The “divine lamp” Zheng He mentions is thought be “St. Elmo’s Fire,” the electrical discharge from a ship’s mast that occurs after a storm at sea. On the second inscription, which follows below, Zheng He explains the purpose of the voyages and his gratitude to the sea goddess:
If men serve their prince with utmost loyalty, there is nothing they cannot do, and if they worship the gods with utmost sincerity there is no prayer that will not be answered...
We, [Zheng] He and the rest, have been favored with a gracious commission from our Sacred Prince to convey to the distant barbarians the favor [earned by their] respectfulness and good faith. While in command of the personnel of the fleet, and [responsible for the great] amount of money and valuables [our] one concern while facing the violence of the winds and the dangers of the nights was that we would not succeed. Would we then have served the nation with utmost loyalty and worshipped the divine intelligence with utmost sincerity? None of us could doubt that this was the source of aid and safety for the fleet in its comings and goings. Therefore we have made manifest the virtue of the goddess with this inscription on stone, which records the years and months of our going to and returning from the foreign [countries] so that they may be remembered forever.

The Legacy of Zheng He’s Adventures

The voyages of Zheng He are a favorite topic of world historians today. They show that Chinese ships could have ruled the Indian Ocean for many more years and possibly been able to sail to the Americas. Why didn’t they? What if they had? How different would the world be?

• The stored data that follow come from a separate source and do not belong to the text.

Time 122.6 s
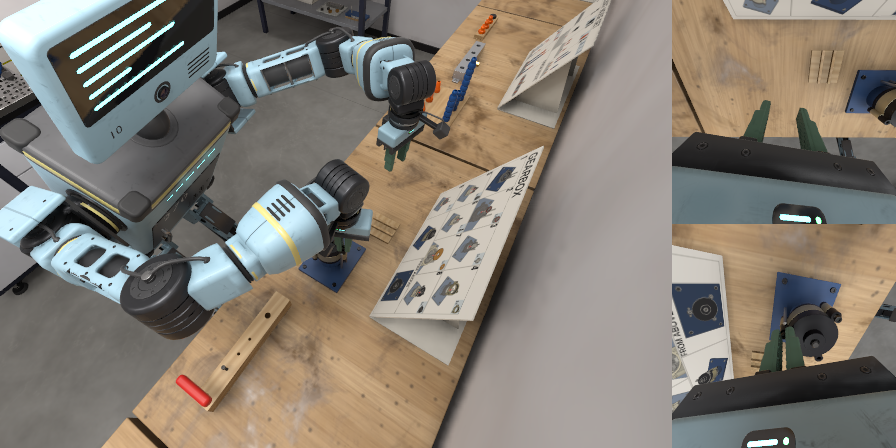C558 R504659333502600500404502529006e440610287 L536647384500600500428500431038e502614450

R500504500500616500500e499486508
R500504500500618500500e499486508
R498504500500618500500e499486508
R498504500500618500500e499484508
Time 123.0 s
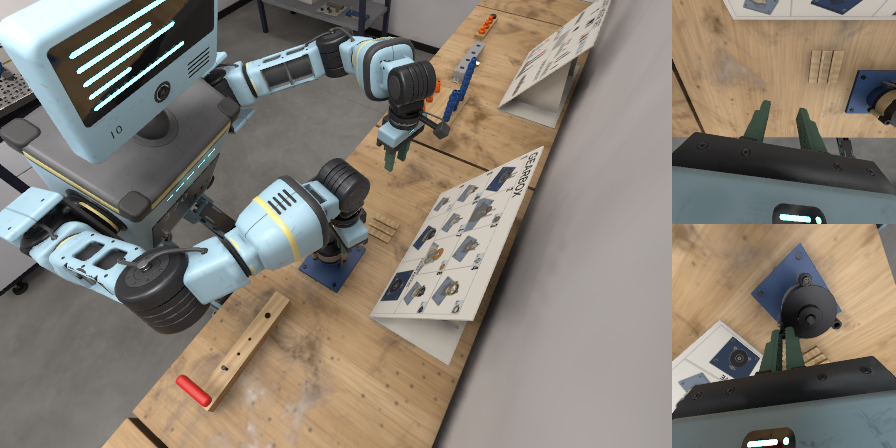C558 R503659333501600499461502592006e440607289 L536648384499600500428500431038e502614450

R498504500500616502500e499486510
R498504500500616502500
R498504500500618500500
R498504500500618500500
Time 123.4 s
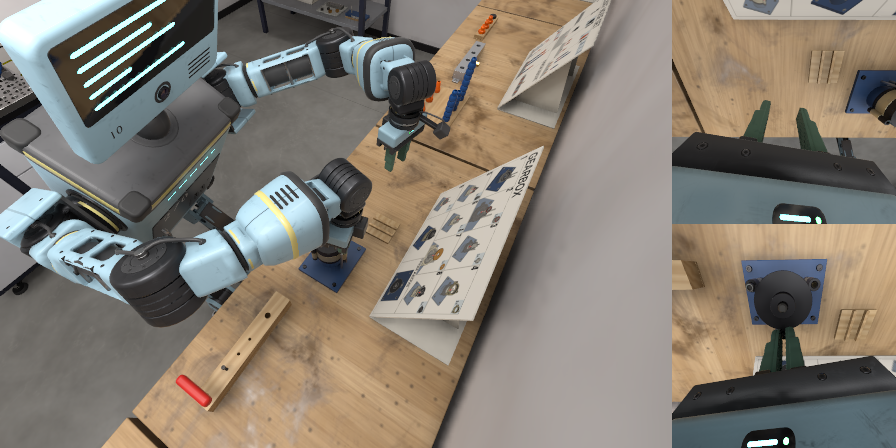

After the final voyage, the Chinese emperor suddenly ordered that these expensive expeditions be halted. The ships were left to rot in the harbors, and craftsmen forgot how to build such large ships, letting the knowledge slip away. The Confucian ministers who advised the emperor distrusted the eunuchs, who supported the voyages. New military threats came from the Mongols in the north and the ministers argued that resources needed to focus on land defenses there instead.
Three firsthand accounts survive, written by men who sailed with Zheng He — two from officers and one from a translator. Eventually, Chinese interest in these accounts revived in the 20th century. Prior to that, Zheng He’s exploits were passed on by storytellers who used them as a source of wonder, blending them with other fantastic tales.